Welsh is far more alive than Gaelic, one of my former wok colleagues is Welsh, first language Welsh second language English (she's early 30s). Whenever I have travelled to Wales to see my family I always here loads of Welsh,shopkeepers, teenagers in the street...

I also cant see anything wrong with people being required to learn the language to work - it seems a very odd attitude to expect everyone to speak english no matter what their language is. FWIW one of my family members is not native welsh, but has learnt the job to work. So anyone can get a job as long as they learn the language that is often spoken in the country. Why would you employ someone who is unable to communicate with customers in their own language - or are you saying that only english speakers should be able to access public services?

Whistleblower0 · 21/11/2013 16:38

God , it's Like banging your head against a brick wall. You haven't taken on board anything i've said have you?
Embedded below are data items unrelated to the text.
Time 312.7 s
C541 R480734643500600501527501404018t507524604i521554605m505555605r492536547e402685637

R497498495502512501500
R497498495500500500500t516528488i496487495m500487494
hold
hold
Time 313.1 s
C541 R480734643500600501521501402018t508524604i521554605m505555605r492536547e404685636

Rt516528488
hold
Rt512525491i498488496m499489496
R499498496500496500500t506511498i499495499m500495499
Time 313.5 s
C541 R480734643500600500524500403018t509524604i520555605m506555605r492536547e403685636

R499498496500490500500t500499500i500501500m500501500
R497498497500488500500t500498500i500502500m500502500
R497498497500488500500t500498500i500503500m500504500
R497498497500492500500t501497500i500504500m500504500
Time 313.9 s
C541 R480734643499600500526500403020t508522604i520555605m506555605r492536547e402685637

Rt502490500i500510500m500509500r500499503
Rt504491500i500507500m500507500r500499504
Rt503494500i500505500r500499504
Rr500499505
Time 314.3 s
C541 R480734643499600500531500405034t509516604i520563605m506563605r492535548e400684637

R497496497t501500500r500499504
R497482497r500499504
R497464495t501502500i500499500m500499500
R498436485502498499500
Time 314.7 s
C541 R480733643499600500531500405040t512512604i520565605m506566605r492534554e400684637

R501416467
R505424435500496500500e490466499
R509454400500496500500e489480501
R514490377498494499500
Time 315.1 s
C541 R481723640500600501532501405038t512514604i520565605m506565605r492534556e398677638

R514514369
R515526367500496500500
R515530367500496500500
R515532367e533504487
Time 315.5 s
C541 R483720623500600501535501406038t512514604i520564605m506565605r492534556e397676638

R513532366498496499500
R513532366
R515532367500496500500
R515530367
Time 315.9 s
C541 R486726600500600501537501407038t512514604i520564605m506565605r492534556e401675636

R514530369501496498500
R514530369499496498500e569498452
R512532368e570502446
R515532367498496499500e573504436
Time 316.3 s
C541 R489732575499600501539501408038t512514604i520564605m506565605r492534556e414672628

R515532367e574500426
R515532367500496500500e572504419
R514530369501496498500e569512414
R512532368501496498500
I really cant be bothered...

merrymouse · 21/11/2013 16:49

If the welsh were apathetic they would have been english centuries ago.

Whistleblower0 · 21/11/2013 19:23

Interesting you haven't denied any of the things i've said about welsh medium education and the nutty language lobbyists!
I think scotland is far too sensible to go down that route!

FannyFifer · 21/11/2013 20:02

Every school in Rep of Ireland has Gaeilge as a subject, it's not optional, or at least it wasn't.

There are also lots of schools which only teach in Irish.

Similar set up in Wales which i think is great.

It's always handy when bothered by people trying to sell you stuff, speak in Irish & they no clue what you are saying. Grin

I would love if my children learned Gaelic at school from a young age.
Learning a different language increases your aptitude and potential for learning other languages as well.